Do I need the MCP server or is gh CLI enough?

The gh CLI handles basic operations like creating PRs and reading issues. The GitHub MCP server provides structured access to the full GitHub API with OAuth authentication and handles complex workflows more gracefully. For serious GitHub work, use both. And for automated PR workflows, add the Claude Code GitHub Action as well.

What is /install-github-app?

It is a slash command you run inside Claude Code that walks you through installing the official Claude GitHub app on your repository and configuring the required secrets. This is the fastest way to set up the @claude GitHub Actions integration. You need to be a repository admin.

Can Claude push directly to my repository?

Yes, if you've authenticated with gh CLI or provided a token with push access. Claude can commit, push, create branches, and merge PRs. Always review changes before allowing pushes to important branches.

How do I restrict what Claude can do on GitHub?
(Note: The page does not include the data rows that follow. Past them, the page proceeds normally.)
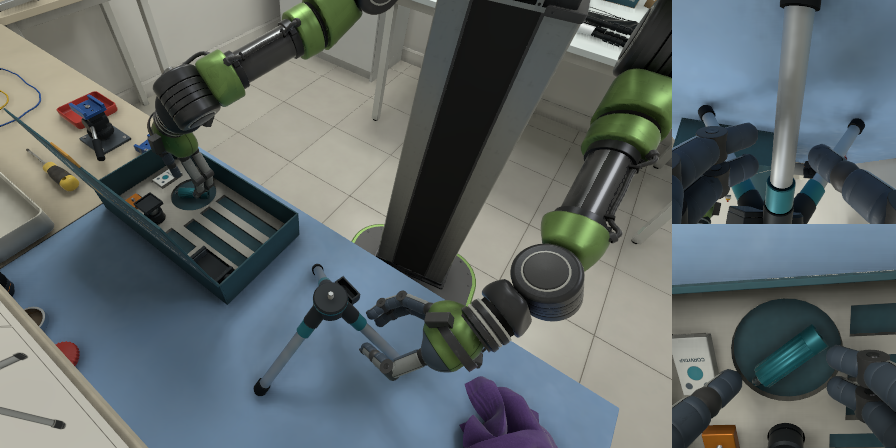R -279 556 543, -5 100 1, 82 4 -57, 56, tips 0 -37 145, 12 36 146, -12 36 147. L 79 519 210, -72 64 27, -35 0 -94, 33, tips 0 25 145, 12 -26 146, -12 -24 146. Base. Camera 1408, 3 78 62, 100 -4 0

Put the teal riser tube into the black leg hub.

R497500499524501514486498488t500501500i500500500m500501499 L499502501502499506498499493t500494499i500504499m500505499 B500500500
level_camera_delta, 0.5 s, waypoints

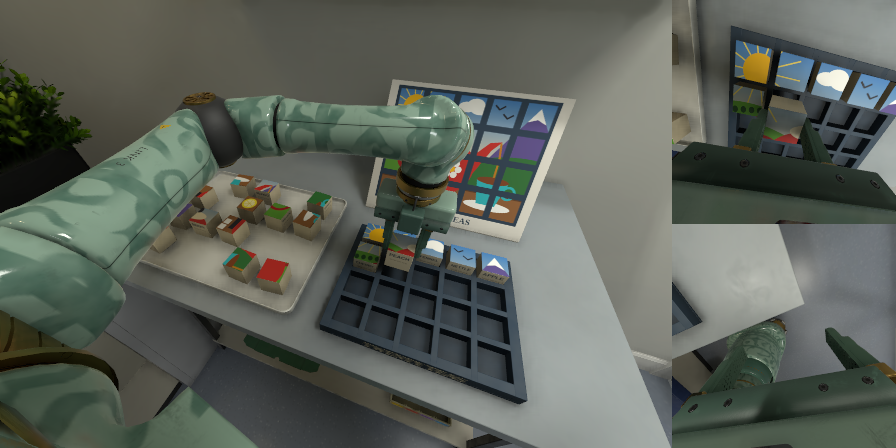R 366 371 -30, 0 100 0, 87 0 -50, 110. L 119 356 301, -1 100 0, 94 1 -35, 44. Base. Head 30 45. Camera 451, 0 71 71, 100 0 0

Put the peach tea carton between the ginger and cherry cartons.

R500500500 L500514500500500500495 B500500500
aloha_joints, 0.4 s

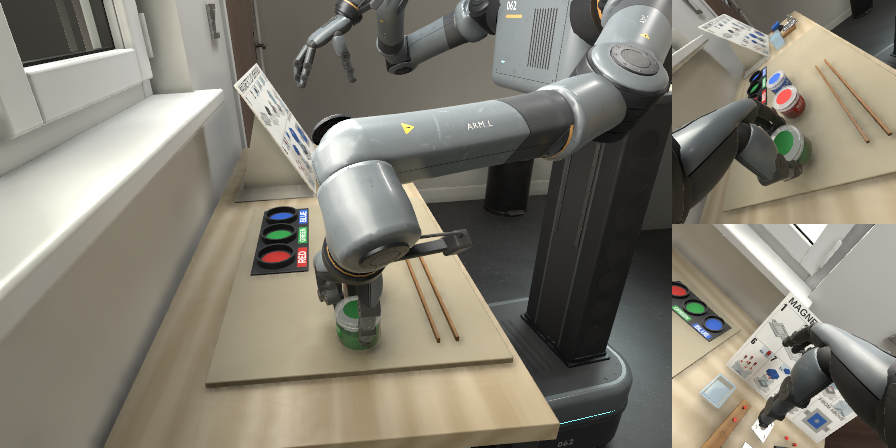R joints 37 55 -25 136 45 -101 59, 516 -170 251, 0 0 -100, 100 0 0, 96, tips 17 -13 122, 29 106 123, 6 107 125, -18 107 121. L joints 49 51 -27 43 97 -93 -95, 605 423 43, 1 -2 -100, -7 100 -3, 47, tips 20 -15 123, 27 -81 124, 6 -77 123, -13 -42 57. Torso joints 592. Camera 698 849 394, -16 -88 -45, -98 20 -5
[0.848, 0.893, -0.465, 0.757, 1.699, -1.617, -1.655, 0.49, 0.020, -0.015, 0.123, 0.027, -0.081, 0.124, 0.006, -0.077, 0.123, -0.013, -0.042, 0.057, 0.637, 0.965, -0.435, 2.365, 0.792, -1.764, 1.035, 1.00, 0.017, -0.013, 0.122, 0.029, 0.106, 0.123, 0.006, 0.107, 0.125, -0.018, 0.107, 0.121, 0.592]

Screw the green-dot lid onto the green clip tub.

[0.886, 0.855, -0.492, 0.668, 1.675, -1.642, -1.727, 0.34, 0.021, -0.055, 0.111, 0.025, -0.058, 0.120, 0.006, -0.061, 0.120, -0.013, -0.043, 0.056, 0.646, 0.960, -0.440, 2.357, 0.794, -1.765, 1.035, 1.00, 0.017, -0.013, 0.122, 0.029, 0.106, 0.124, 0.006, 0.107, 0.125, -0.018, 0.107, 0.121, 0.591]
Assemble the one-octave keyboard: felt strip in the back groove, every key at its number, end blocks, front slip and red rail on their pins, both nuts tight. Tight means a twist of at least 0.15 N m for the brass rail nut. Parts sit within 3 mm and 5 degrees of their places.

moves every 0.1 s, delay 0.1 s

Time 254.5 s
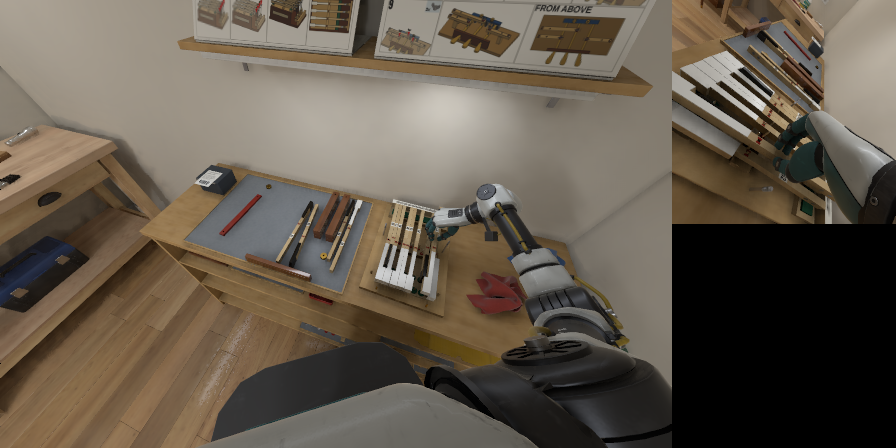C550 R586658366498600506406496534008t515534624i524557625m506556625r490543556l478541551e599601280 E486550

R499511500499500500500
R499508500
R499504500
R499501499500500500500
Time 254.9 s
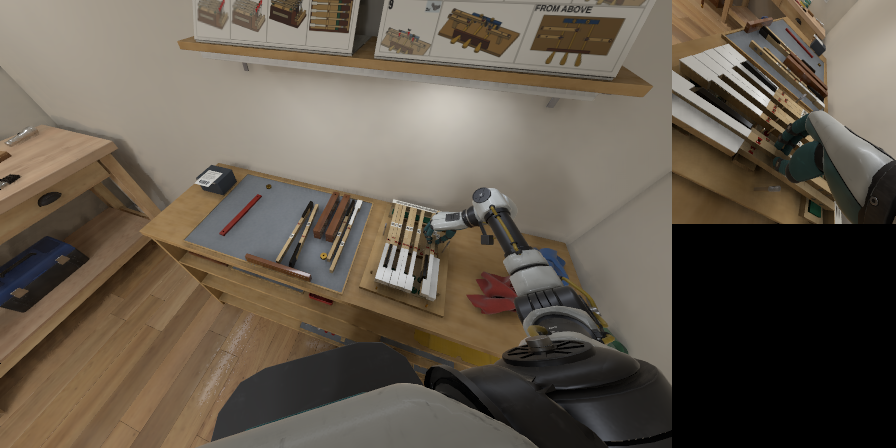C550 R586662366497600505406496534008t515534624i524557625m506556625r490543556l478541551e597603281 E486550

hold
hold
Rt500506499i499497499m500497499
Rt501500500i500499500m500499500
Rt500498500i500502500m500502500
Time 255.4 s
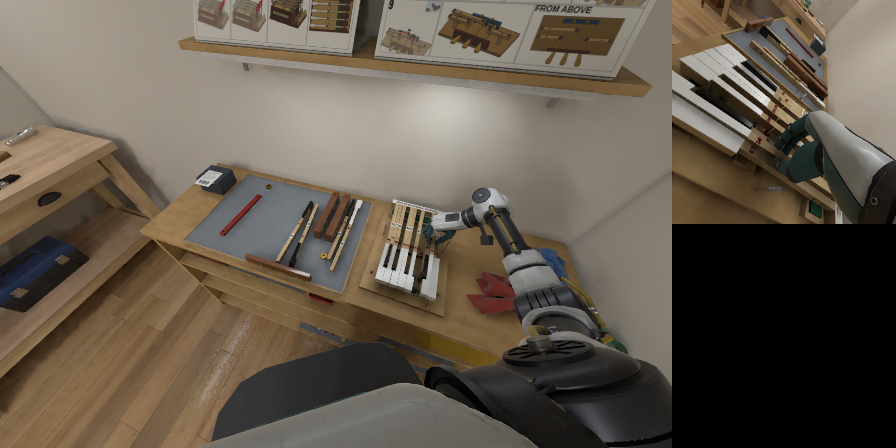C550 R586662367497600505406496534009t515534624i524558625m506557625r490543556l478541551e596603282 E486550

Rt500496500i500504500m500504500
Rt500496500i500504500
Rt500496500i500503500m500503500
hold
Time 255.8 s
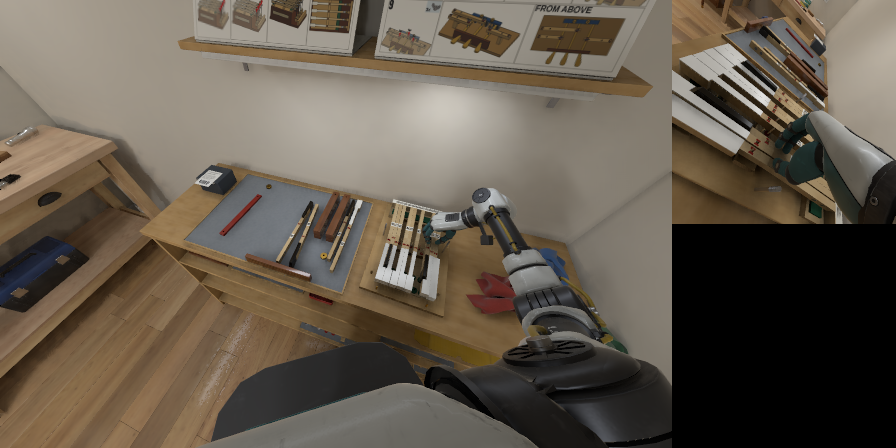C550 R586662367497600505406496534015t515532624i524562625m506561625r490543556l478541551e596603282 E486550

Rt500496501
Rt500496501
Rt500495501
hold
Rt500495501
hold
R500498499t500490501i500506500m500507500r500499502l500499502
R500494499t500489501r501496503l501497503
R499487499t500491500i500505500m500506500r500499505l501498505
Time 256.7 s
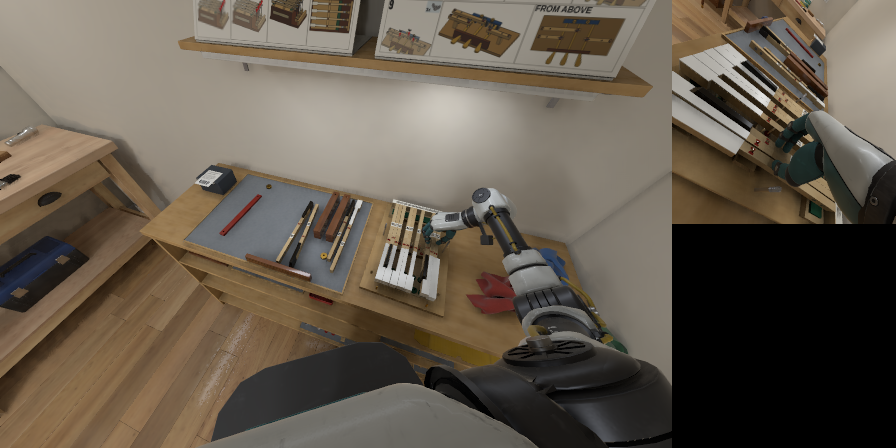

Limit the scopes on your personal access token. For read-only access, use only the read:repo scope. For PR creation without merge ability, exclude write permissions from your token.

Can Claude handle multiple repositories?

Yes. Specify the repository in your request: "Read the issues in owner/other-repo" or navigate to that repository's folder before starting Claude Code.

What if my workflow requires manual approval?

Claude can create PRs and workflows that require manual approval. It cannot bypass branch protection rules or required reviewers. This is a feature, not a limitation.